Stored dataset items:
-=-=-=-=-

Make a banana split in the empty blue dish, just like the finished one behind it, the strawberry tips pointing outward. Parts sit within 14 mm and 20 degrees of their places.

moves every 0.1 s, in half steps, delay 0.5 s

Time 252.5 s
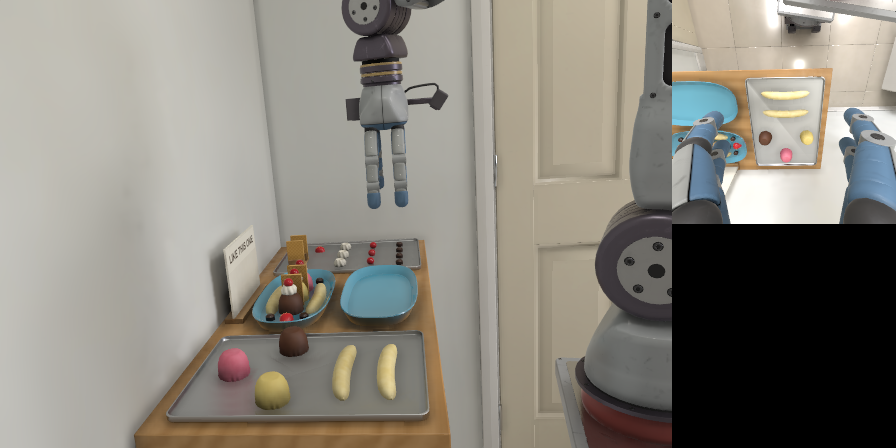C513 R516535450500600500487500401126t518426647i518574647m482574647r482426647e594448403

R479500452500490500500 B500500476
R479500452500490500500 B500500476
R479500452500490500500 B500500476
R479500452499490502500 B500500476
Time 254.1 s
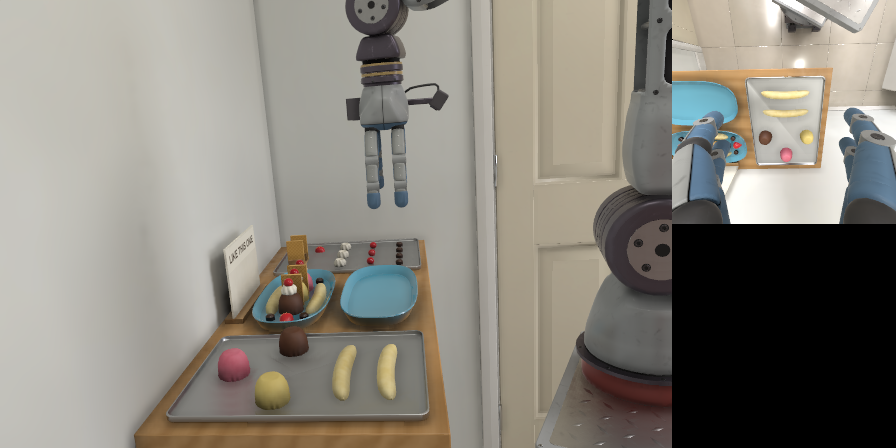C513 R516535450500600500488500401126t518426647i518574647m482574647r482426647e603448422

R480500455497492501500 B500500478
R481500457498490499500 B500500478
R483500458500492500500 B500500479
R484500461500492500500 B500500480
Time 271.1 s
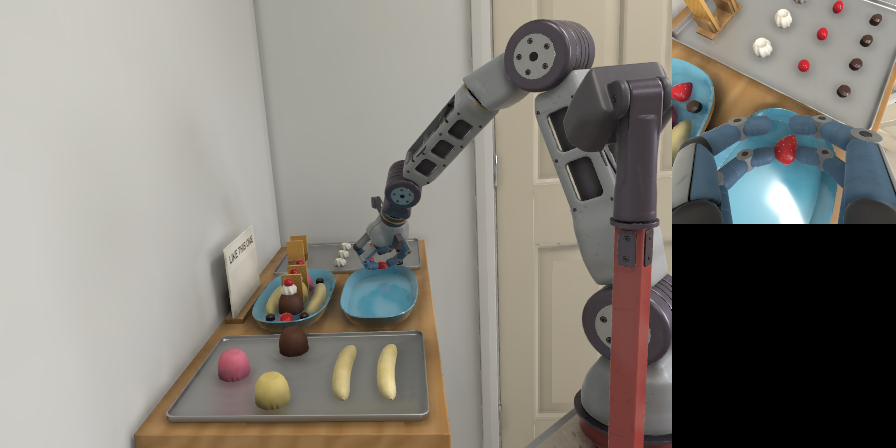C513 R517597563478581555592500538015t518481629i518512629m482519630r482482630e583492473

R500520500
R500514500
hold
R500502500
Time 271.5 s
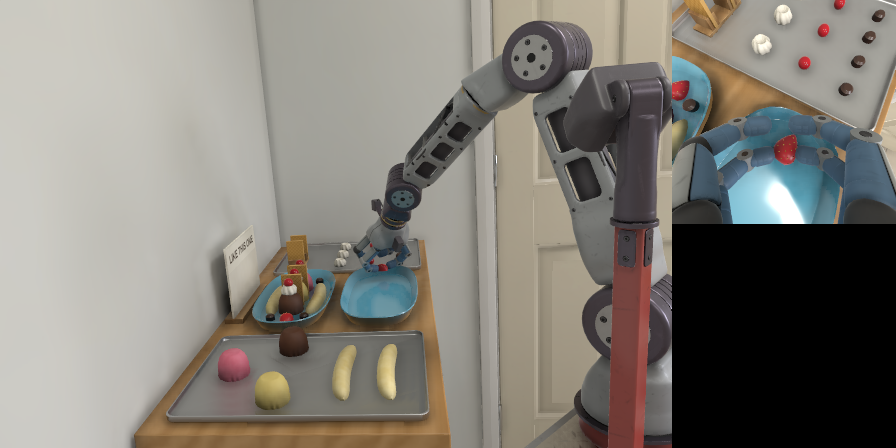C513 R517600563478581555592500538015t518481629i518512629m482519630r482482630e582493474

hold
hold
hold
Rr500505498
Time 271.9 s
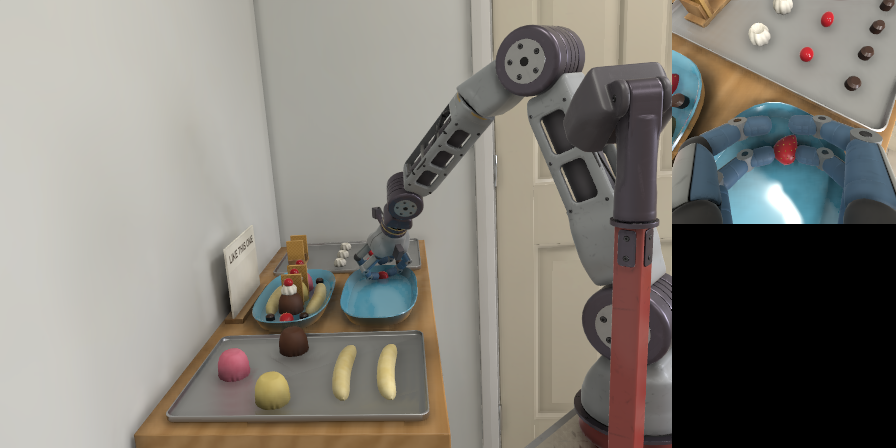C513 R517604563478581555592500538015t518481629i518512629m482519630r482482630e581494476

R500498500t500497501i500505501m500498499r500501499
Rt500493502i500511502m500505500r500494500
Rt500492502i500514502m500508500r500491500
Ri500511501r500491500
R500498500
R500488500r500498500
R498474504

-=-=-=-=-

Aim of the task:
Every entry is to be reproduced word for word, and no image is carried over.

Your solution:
Make a banana split in the empty blue dish, just like the finished one behind it, the strawberry tips pointing outward. Parts sit within 14 mm and 20 degrees of their places.

moves every 0.1 s, in half steps, delay 0.5 s

Time 252.5 s
C513 R516535450500600500487500401126t518426647i518574647m482574647r482426647e594448403

R479500452500490500500 B500500476
R479500452500490500500 B500500476
R479500452500490500500 B500500476
R479500452499490502500 B500500476
Time 254.1 s
C513 R516535450500600500488500401126t518426647i518574647m482574647r482426647e603448422

R480500455497492501500 B500500478
R481500457498490499500 B500500478
R483500458500492500500 B500500479
R484500461500492500500 B500500480
Time 271.1 s
C513 R517597563478581555592500538015t518481629i518512629m482519630r482482630e583492473

R500520500
R500514500
hold
R500502500
Time 271.5 s
C513 R517600563478581555592500538015t518481629i518512629m482519630r482482630e582493474

hold
hold
hold
Rr500505498
Time 271.9 s
C513 R517604563478581555592500538015t518481629i518512629m482519630r482482630e581494476

R500498500t500497501i500505501m500498499r500501499
Rt500493502i500511502m500505500r500494500
Rt500492502i500514502m500508500r500491500
Ri500511501r500491500
R500498500
R500488500r500498500
R498474504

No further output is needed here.